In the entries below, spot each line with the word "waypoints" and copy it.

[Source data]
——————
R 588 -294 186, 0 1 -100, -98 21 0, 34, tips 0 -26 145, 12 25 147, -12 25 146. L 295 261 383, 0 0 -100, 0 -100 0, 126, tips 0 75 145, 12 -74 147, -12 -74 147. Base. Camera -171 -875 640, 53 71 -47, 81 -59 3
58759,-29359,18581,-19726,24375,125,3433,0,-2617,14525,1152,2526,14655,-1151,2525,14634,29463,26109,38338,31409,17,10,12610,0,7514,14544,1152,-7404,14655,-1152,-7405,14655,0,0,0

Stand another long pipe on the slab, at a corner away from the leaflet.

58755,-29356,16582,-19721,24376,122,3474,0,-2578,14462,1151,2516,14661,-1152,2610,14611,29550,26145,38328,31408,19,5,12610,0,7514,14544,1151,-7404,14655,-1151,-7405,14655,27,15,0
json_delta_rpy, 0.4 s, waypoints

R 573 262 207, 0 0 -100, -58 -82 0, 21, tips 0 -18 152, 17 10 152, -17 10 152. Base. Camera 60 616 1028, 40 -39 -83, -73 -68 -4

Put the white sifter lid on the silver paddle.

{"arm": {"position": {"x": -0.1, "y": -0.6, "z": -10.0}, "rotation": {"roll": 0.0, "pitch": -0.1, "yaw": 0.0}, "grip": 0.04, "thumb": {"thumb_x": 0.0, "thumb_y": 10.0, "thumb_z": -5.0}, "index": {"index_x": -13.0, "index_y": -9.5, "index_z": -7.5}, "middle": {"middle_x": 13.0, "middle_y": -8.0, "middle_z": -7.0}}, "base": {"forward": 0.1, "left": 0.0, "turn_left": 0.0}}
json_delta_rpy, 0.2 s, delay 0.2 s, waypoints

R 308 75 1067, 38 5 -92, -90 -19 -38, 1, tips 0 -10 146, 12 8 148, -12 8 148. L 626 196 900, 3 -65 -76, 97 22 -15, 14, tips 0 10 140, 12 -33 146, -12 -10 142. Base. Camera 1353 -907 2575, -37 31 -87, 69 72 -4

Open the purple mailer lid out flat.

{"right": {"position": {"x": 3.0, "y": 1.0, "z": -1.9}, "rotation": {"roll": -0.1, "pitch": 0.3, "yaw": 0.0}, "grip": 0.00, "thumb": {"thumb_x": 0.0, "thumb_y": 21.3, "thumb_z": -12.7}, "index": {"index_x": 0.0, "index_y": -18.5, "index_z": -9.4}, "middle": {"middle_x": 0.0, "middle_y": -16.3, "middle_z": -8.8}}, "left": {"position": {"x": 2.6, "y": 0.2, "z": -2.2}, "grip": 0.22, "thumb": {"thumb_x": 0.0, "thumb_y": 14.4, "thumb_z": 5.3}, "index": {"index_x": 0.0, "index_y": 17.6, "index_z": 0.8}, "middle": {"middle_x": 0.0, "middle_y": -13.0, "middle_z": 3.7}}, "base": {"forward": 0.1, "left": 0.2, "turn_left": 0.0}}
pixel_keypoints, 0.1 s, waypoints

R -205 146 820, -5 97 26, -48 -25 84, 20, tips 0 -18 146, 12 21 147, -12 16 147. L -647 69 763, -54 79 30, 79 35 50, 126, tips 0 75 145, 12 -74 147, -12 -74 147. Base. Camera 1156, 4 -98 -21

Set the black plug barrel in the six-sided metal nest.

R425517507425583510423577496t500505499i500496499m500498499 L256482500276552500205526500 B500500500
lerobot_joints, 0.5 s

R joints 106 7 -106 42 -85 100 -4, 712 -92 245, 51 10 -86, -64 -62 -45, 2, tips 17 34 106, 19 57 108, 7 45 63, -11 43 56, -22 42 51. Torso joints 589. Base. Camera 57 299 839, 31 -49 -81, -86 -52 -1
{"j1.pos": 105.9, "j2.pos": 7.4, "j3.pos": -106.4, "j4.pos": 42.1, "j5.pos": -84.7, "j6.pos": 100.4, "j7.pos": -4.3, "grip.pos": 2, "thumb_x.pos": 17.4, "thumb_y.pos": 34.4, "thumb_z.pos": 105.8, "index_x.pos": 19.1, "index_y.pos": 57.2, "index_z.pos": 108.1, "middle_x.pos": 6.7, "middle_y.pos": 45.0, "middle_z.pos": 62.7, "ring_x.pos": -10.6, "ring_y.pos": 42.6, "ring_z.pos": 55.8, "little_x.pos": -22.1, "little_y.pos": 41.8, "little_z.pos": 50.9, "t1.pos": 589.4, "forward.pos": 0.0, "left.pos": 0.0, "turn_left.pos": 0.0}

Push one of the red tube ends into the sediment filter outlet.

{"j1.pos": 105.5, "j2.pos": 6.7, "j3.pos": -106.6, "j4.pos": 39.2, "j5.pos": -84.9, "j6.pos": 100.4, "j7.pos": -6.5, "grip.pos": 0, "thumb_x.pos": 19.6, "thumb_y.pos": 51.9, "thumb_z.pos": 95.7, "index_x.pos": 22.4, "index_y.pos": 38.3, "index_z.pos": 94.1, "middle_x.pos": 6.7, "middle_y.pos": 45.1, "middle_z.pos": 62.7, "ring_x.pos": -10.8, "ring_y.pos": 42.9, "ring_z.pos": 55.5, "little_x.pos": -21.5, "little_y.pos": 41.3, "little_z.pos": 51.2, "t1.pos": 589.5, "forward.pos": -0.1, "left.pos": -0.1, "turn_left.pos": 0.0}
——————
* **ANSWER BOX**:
json_delta_rpy, 0.4 s, waypoints
json_delta_rpy, 0.2 s, delay 0.2 s, waypoints
pixel_keypoints, 0.1 s, waypoints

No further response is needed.